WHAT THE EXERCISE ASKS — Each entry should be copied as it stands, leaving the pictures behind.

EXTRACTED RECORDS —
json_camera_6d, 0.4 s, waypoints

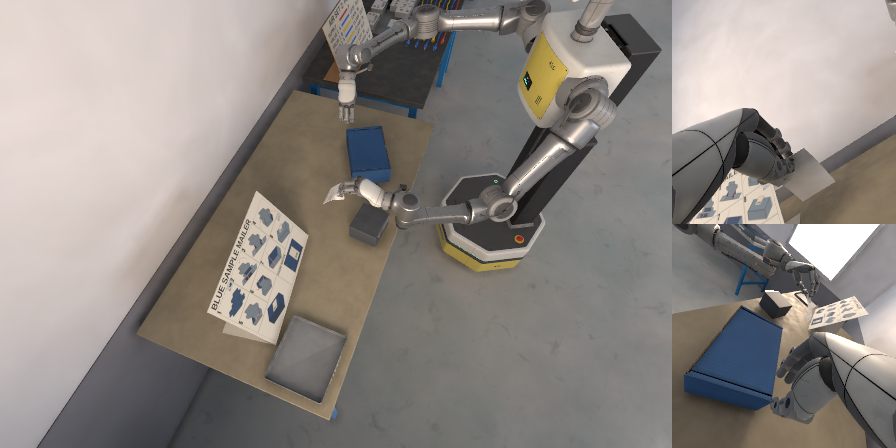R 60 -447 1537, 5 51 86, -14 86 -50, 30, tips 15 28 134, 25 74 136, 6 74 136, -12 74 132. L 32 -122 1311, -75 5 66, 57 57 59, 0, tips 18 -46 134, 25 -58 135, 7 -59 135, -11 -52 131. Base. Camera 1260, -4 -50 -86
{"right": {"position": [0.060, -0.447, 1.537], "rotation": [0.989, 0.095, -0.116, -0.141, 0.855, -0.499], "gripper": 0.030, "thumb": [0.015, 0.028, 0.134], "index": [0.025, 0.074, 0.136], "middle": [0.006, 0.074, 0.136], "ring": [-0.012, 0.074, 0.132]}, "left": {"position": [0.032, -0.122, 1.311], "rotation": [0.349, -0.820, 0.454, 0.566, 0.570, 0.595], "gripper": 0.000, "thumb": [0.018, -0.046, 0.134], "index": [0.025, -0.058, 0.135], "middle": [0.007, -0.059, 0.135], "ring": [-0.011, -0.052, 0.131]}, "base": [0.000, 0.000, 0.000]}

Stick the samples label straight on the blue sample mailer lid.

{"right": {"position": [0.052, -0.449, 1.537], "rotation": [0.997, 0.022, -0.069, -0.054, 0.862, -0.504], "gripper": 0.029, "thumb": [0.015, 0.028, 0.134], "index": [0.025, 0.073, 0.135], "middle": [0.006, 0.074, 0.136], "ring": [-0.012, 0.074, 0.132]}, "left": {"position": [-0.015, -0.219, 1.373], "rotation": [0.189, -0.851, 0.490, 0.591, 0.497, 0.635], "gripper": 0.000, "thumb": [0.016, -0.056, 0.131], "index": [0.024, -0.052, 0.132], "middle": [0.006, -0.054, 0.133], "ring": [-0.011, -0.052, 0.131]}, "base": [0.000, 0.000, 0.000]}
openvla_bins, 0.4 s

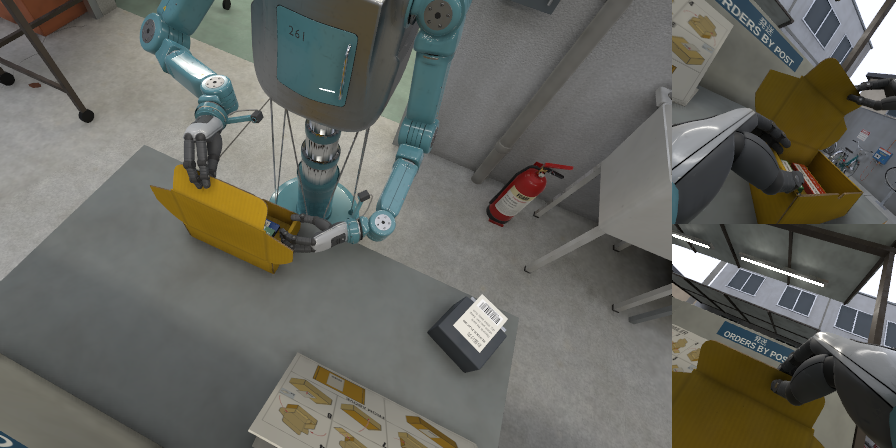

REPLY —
json_camera_6d, 0.4 s, waypoints

R 60 -447 1537, 5 51 86, -14 86 -50, 30, tips 15 28 134, 25 74 136, 6 74 136, -12 74 132. L 32 -122 1311, -75 5 66, 57 57 59, 0, tips 18 -46 134, 25 -58 135, 7 -59 135, -11 -52 131. Base. Camera 1260, -4 -50 -86
{"right": {"position": [0.060, -0.447, 1.537], "rotation": [0.989, 0.095, -0.116, -0.141, 0.855, -0.499], "gripper": 0.030, "thumb": [0.015, 0.028, 0.134], "index": [0.025, 0.074, 0.136], "middle": [0.006, 0.074, 0.136], "ring": [-0.012, 0.074, 0.132]}, "left": {"position": [0.032, -0.122, 1.311], "rotation": [0.349, -0.820, 0.454, 0.566, 0.570, 0.595], "gripper": 0.000, "thumb": [0.018, -0.046, 0.134], "index": [0.025, -0.058, 0.135], "middle": [0.007, -0.059, 0.135], "ring": [-0.011, -0.052, 0.131]}, "base": [0.000, 0.000, 0.000]}

Stick the samples label straight on the blue sample mailer lid.

{"right": {"position": [0.052, -0.449, 1.537], "rotation": [0.997, 0.022, -0.069, -0.054, 0.862, -0.504], "gripper": 0.029, "thumb": [0.015, 0.028, 0.134], "index": [0.025, 0.073, 0.135], "middle": [0.006, 0.074, 0.136], "ring": [-0.012, 0.074, 0.132]}, "left": {"position": [-0.015, -0.219, 1.373], "rotation": [0.189, -0.851, 0.490, 0.591, 0.497, 0.635], "gripper": 0.000, "thumb": [0.016, -0.056, 0.131], "index": [0.024, -0.052, 0.132], "middle": [0.006, -0.054, 0.133], "ring": [-0.011, -0.052, 0.131]}, "base": [0.000, 0.000, 0.000]}
openvla_bins, 0.4 s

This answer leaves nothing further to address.